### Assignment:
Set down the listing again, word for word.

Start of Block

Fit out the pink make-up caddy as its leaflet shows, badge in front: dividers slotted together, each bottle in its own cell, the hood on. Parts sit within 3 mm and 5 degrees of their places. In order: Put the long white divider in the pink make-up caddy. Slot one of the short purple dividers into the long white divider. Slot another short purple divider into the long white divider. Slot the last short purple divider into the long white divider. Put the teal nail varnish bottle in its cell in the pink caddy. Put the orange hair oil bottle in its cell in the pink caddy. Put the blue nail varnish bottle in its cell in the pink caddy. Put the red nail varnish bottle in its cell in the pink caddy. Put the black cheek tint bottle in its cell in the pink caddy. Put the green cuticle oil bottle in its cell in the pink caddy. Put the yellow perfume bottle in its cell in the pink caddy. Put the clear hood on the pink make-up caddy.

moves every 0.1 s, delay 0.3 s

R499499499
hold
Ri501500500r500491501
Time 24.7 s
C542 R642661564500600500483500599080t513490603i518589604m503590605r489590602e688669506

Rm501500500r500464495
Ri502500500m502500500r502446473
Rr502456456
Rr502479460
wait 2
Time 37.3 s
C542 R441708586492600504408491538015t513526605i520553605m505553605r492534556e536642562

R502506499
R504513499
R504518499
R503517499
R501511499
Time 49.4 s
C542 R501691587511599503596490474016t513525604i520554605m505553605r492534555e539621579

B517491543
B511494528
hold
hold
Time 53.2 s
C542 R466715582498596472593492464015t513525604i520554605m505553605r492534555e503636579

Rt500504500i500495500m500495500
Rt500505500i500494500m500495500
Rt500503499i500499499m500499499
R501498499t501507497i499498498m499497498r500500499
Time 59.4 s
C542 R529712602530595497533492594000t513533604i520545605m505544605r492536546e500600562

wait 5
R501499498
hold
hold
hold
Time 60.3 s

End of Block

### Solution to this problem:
Fit out the pink make-up caddy as its leaflet shows, badge in front: dividers slotted together, each bottle in its own cell, the hood on. Parts sit within 3 mm and 5 degrees of their places. In order: Put the long white divider in the pink make-up caddy. Slot one of the short purple dividers into the long white divider. Slot another short purple divider into the long white divider. Slot the last short purple divider into the long white divider. Put the teal nail varnish bottle in its cell in the pink caddy. Put the orange hair oil bottle in its cell in the pink caddy. Put the blue nail varnish bottle in its cell in the pink caddy. Put the red nail varnish bottle in its cell in the pink caddy. Put the black cheek tint bottle in its cell in the pink caddy. Put the green cuticle oil bottle in its cell in the pink caddy. Put the yellow perfume bottle in its cell in the pink caddy. Put the clear hood on the pink make-up caddy.

moves every 0.1 s, delay 0.3 s

R499499499
hold
Ri501500500r500491501
Time 24.7 s
C542 R642661564500600500483500599080t513490603i518589604m503590605r489590602e688669506

Rm501500500r500464495
Ri502500500m502500500r502446473
Rr502456456
Rr502479460
wait 2
Time 37.3 s
C542 R441708586492600504408491538015t513526605i520553605m505553605r492534556e536642562

R502506499
R504513499
R504518499
R503517499
R501511499
Time 49.4 s
C542 R501691587511599503596490474016t513525604i520554605m505553605r492534555e539621579

B517491543
B511494528
hold
hold
Time 53.2 s
C542 R466715582498596472593492464015t513525604i520554605m505553605r492534555e503636579

Rt500504500i500495500m500495500
Rt500505500i500494500m500495500
Rt500503499i500499499m500499499
R501498499t501507497i499498498m499497498r500500499
Time 59.4 s
C542 R529712602530595497533492594000t513533604i520545605m505544605r492536546e500600562

wait 5
R501499498
hold
hold
hold
Time 60.3 s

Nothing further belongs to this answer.